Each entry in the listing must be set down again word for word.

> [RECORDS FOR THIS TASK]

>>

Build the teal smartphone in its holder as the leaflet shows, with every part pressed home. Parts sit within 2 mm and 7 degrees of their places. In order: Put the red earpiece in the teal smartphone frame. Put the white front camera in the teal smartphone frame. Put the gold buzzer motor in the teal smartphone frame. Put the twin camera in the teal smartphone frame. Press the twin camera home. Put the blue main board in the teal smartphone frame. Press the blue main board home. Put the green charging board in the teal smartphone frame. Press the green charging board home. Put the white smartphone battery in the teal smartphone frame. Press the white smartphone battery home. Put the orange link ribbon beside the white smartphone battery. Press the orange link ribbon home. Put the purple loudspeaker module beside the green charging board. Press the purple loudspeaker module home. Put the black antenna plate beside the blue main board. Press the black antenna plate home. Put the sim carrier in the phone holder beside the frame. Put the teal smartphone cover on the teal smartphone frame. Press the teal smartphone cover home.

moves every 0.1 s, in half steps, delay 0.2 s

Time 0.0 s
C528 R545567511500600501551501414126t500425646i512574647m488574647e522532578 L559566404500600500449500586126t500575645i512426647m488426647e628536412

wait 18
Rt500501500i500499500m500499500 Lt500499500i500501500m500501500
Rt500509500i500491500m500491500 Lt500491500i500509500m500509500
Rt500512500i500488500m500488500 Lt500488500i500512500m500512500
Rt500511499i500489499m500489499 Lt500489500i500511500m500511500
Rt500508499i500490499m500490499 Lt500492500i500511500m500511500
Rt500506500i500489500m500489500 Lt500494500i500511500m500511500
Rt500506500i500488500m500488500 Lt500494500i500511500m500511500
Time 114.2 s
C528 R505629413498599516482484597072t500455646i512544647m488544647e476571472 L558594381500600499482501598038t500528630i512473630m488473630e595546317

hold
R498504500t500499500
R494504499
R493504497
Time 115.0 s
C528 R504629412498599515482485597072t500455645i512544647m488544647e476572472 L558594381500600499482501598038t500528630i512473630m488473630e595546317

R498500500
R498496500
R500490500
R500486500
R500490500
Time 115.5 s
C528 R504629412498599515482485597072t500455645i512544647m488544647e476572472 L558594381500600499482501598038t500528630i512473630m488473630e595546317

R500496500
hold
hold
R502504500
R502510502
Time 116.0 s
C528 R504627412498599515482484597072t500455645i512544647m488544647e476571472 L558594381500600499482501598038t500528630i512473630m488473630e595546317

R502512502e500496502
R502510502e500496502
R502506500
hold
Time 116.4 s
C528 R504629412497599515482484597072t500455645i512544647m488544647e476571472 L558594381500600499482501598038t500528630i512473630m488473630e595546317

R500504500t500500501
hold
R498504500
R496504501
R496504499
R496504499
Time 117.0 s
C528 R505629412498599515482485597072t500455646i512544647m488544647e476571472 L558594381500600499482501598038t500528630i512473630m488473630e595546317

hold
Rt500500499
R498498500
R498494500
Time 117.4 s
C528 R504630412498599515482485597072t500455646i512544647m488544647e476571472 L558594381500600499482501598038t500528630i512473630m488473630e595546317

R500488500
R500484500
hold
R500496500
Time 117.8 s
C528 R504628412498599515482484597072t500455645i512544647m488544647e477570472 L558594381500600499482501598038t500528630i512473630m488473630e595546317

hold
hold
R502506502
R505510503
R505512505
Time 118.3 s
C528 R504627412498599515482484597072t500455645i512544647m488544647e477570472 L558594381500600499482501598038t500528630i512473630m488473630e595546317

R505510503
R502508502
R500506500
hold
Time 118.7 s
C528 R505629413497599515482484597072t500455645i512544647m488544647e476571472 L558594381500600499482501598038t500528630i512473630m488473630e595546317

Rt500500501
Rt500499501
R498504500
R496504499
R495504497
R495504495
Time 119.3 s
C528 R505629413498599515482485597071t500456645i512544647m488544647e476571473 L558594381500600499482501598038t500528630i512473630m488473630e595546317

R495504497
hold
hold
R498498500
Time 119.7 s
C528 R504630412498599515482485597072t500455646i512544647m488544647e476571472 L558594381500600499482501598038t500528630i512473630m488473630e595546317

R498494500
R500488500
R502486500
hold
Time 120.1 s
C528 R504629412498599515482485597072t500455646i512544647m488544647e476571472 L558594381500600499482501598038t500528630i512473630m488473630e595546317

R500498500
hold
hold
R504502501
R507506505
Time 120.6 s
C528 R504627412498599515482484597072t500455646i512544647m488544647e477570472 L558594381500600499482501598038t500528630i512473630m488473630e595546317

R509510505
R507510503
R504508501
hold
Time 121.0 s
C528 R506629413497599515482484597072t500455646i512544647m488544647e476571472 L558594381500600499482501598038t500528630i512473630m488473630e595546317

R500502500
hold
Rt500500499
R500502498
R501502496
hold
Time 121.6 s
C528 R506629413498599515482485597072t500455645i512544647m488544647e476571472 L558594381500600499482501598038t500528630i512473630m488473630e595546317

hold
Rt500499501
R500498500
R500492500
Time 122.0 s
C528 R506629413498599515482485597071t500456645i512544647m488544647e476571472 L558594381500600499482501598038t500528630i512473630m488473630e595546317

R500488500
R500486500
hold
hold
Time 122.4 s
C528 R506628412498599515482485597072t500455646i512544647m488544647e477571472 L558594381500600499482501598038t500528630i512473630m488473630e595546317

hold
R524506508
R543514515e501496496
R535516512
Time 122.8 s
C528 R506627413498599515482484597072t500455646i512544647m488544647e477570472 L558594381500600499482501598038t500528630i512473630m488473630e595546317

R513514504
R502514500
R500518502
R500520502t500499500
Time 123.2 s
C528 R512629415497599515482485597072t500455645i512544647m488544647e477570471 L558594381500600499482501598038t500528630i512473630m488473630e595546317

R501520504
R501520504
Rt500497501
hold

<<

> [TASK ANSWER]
Build the teal smartphone in its holder as the leaflet shows, with every part pressed home. Parts sit within 2 mm and 7 degrees of their places. In order: Put the red earpiece in the teal smartphone frame. Put the white front camera in the teal smartphone frame. Put the gold buzzer motor in the teal smartphone frame. Put the twin camera in the teal smartphone frame. Press the twin camera home. Put the blue main board in the teal smartphone frame. Press the blue main board home. Put the green charging board in the teal smartphone frame. Press the green charging board home. Put the white smartphone battery in the teal smartphone frame. Press the white smartphone battery home. Put the orange link ribbon beside the white smartphone battery. Press the orange link ribbon home. Put the purple loudspeaker module beside the green charging board. Press the purple loudspeaker module home. Put the black antenna plate beside the blue main board. Press the black antenna plate home. Put the sim carrier in the phone holder beside the frame. Put the teal smartphone cover on the teal smartphone frame. Press the teal smartphone cover home.

moves every 0.1 s, in half steps, delay 0.2 s

Time 0.0 s
C528 R545567511500600501551501414126t500425646i512574647m488574647e522532578 L559566404500600500449500586126t500575645i512426647m488426647e628536412

wait 18
Rt500501500i500499500m500499500 Lt500499500i500501500m500501500
Rt500509500i500491500m500491500 Lt500491500i500509500m500509500
Rt500512500i500488500m500488500 Lt500488500i500512500m500512500
Rt500511499i500489499m500489499 Lt500489500i500511500m500511500
Rt500508499i500490499m500490499 Lt500492500i500511500m500511500
Rt500506500i500489500m500489500 Lt500494500i500511500m500511500
Rt500506500i500488500m500488500 Lt500494500i500511500m500511500
Time 114.2 s
C528 R505629413498599516482484597072t500455646i512544647m488544647e476571472 L558594381500600499482501598038t500528630i512473630m488473630e595546317

hold
R498504500t500499500
R494504499
R493504497
Time 115.0 s
C528 R504629412498599515482485597072t500455645i512544647m488544647e476572472 L558594381500600499482501598038t500528630i512473630m488473630e595546317

R498500500
R498496500
R500490500
R500486500
R500490500
Time 115.5 s
C528 R504629412498599515482485597072t500455645i512544647m488544647e476572472 L558594381500600499482501598038t500528630i512473630m488473630e595546317

R500496500
hold
hold
R502504500
R502510502
Time 116.0 s
C528 R504627412498599515482484597072t500455645i512544647m488544647e476571472 L558594381500600499482501598038t500528630i512473630m488473630e595546317

R502512502e500496502
R502510502e500496502
R502506500
hold
Time 116.4 s
C528 R504629412497599515482484597072t500455645i512544647m488544647e476571472 L558594381500600499482501598038t500528630i512473630m488473630e595546317

R500504500t500500501
hold
R498504500
R496504501
R496504499
R496504499
Time 117.0 s
C528 R505629412498599515482485597072t500455646i512544647m488544647e476571472 L558594381500600499482501598038t500528630i512473630m488473630e595546317

hold
Rt500500499
R498498500
R498494500
Time 117.4 s
C528 R504630412498599515482485597072t500455646i512544647m488544647e476571472 L558594381500600499482501598038t500528630i512473630m488473630e595546317

R500488500
R500484500
hold
R500496500
Time 117.8 s
C528 R504628412498599515482484597072t500455645i512544647m488544647e477570472 L558594381500600499482501598038t500528630i512473630m488473630e595546317

hold
hold
R502506502
R505510503
R505512505
Time 118.3 s
C528 R504627412498599515482484597072t500455645i512544647m488544647e477570472 L558594381500600499482501598038t500528630i512473630m488473630e595546317

R505510503
R502508502
R500506500
hold
Time 118.7 s
C528 R505629413497599515482484597072t500455645i512544647m488544647e476571472 L558594381500600499482501598038t500528630i512473630m488473630e595546317

Rt500500501
Rt500499501
R498504500
R496504499
R495504497
R495504495
Time 119.3 s
C528 R505629413498599515482485597071t500456645i512544647m488544647e476571473 L558594381500600499482501598038t500528630i512473630m488473630e595546317

R495504497
hold
hold
R498498500
Time 119.7 s
C528 R504630412498599515482485597072t500455646i512544647m488544647e476571472 L558594381500600499482501598038t500528630i512473630m488473630e595546317

R498494500
R500488500
R502486500
hold
Time 120.1 s
C528 R504629412498599515482485597072t500455646i512544647m488544647e476571472 L558594381500600499482501598038t500528630i512473630m488473630e595546317

R500498500
hold
hold
R504502501
R507506505
Time 120.6 s
C528 R504627412498599515482484597072t500455646i512544647m488544647e477570472 L558594381500600499482501598038t500528630i512473630m488473630e595546317

R509510505
R507510503
R504508501
hold
Time 121.0 s
C528 R506629413497599515482484597072t500455646i512544647m488544647e476571472 L558594381500600499482501598038t500528630i512473630m488473630e595546317

R500502500
hold
Rt500500499
R500502498
R501502496
hold
Time 121.6 s
C528 R506629413498599515482485597072t500455645i512544647m488544647e476571472 L558594381500600499482501598038t500528630i512473630m488473630e595546317

hold
Rt500499501
R500498500
R500492500
Time 122.0 s
C528 R506629413498599515482485597071t500456645i512544647m488544647e476571472 L558594381500600499482501598038t500528630i512473630m488473630e595546317

R500488500
R500486500
hold
hold
Time 122.4 s
C528 R506628412498599515482485597072t500455646i512544647m488544647e477571472 L558594381500600499482501598038t500528630i512473630m488473630e595546317

hold
R524506508
R543514515e501496496
R535516512
Time 122.8 s
C528 R506627413498599515482484597072t500455646i512544647m488544647e477570472 L558594381500600499482501598038t500528630i512473630m488473630e595546317

R513514504
R502514500
R500518502
R500520502t500499500
Time 123.2 s
C528 R512629415497599515482485597072t500455645i512544647m488544647e477570471 L558594381500600499482501598038t500528630i512473630m488473630e595546317

R501520504
R501520504
Rt500497501
hold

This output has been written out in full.